Similiarly, for each prime, we match 2 groups in turns to get the final sum. I will now quickly sketch this to see where this $210$ comes from:
For $p = 2$:
As per my example, $5 \cdot 3\cdot \lvert(0 - 1)\rvert = 15$ (1st and 2nd group)
$5 \cdot 1\cdot \lvert(0 - 2)\rvert = 10$ (1st and 3rd group)
$5 \cdot 1\cdot \lvert(0 - 3)\rvert = 15$ (1st and 4th group)
$3 \cdot 1\cdot \lvert(1 - 2)\rvert = 3$ (2nd and 3rd group)
$3 \cdot 1\cdot \lvert(1 - 3)\rvert = 6$ (2nd and 4th group)
$1 \cdot 1\cdot \lvert(2 - 3)\rvert = 1$ (3rd and 4th group)
For $p = 3$:
$7 \cdot 2\cdot \lvert(0 - 1)\rvert = 14$ (1st and 2nd group)
$7 \cdot 1\cdot \lvert(0 - 2)\rvert = 14$ (1st and 3rd group)
$2 \cdot 1\cdot \lvert(1 - 2)\rvert = 2$ (2nd and 3rd group)
For $p = 5$:
$8 \cdot 2\cdot \lvert(0 - 1)\rvert = 16$ (1st and 2nd group)
For $p = 7$:
$9 \cdot 1\cdot \lvert(0 - 1)\rvert = 9$ (1st and 2nd group)
Summing it all up, we find:
$$S(10^2) = 2\cdot [(15 + 10 + 15 + 3 + 6 + 1) + (14 + 14 + 2) + (16) + (9)]=2\cdot[(50)+(30)+(16)+(9)] = 2 \cdot 105 = 210$$
(and not forgetting to multiply the sum by 2 in the end, because the order in which we choose the groups matters! i.e, "1st and 2nd" group is different than "2nd and 1st" group, but they both have the same contribution)
So, $S(10^2) = 210$ indeed. I encourage you to experiment with it a little, and with a computer program you will find more key observations.
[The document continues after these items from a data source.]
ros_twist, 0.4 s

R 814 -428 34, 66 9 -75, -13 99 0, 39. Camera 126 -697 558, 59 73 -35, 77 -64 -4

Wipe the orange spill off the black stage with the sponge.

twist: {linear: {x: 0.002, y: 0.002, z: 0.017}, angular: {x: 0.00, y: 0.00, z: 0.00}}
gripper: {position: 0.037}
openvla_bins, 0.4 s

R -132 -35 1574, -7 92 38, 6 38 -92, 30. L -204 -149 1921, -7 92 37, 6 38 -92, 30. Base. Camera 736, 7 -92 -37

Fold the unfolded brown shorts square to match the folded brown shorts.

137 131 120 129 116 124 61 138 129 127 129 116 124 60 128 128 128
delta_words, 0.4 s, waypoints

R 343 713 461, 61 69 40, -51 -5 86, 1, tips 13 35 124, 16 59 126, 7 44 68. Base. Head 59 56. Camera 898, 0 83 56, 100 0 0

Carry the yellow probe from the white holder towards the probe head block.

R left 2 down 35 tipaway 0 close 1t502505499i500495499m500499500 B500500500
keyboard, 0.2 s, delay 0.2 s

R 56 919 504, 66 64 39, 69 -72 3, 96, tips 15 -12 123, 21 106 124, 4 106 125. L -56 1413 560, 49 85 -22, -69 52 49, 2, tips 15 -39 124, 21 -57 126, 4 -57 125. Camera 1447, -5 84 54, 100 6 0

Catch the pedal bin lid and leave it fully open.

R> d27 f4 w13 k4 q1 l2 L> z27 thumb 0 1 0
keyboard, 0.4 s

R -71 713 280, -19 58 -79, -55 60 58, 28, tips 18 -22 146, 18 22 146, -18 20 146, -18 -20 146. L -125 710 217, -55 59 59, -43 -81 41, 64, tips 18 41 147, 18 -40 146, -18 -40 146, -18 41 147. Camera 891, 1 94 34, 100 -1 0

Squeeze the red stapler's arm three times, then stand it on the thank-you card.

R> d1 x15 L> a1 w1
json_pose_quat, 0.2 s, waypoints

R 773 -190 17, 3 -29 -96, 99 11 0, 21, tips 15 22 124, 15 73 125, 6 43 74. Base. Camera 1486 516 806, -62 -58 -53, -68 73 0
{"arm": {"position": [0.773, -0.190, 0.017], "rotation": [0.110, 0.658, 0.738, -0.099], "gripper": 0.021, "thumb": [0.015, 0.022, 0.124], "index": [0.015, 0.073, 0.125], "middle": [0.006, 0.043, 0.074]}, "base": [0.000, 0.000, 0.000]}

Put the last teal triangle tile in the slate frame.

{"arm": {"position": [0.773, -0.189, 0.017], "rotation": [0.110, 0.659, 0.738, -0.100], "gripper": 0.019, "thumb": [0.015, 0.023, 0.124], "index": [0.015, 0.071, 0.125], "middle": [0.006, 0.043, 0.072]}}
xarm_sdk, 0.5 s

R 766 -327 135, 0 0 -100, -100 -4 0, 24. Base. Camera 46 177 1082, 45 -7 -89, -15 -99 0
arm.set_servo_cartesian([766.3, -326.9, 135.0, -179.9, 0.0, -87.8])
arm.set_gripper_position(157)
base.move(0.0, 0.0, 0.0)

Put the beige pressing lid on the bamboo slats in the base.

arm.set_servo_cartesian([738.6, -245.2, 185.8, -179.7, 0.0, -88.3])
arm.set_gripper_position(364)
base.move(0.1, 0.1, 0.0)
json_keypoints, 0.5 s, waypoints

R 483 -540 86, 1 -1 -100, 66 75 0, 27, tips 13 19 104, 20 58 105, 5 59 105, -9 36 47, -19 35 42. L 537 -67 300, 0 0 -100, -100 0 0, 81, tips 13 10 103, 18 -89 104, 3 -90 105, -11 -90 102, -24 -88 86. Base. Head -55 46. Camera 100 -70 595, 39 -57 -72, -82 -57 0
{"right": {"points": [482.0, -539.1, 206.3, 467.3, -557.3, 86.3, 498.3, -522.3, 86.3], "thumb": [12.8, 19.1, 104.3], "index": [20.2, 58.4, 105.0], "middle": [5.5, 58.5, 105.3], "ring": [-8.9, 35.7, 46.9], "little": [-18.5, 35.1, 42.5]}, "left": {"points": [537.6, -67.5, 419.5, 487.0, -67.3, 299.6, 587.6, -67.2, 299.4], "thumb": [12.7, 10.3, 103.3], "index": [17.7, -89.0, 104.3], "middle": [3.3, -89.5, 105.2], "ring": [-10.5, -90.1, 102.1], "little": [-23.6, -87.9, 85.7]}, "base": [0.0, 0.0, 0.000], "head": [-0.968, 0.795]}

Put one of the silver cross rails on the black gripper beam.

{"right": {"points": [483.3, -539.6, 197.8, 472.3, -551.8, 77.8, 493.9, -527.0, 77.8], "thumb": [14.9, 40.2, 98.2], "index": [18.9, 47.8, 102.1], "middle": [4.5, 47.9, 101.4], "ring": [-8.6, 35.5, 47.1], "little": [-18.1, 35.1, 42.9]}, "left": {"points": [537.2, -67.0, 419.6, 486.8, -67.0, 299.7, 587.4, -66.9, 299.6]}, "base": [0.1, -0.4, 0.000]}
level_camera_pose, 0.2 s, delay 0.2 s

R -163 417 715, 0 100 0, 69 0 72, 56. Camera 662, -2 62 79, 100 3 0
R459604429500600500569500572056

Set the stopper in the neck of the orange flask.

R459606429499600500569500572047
Some hints and tips towards solving this problem:
Additionally, here are some more test values for you to compare your algorithm and know you're on the right path:
$S(10^1) = 210$
$S(10^2) = 37018$
$S(10^3) = 4654406$
$S(10^4) = 529398010$
$S(10^5) = 57689386540$
$S(10^6) = 6149855192622$
$S(10^7) = 646886370938854$
$S(10^8) = 67436388950708040$
$S(10^9) = 6985053526514689852$
$S(10^{10}) = 720037271618744270714$
Bare in mind that $S(10^9)$ is as far as a "dumb"-brute-force may get you. Getting beyond that requires further research, and clever as well as efficient implementations of algorithms I have described above as tips. I have included $S(10^{10})$ for you to know you have indeed managed to create such implementations. As a side note, my algorithm computes $S(10^{12})$ in less than a second, so it is indeed possible. All you have to do to solve it is sketch the inner machinery of this function as I have done thoroughly, and explore the behaviour of the primes.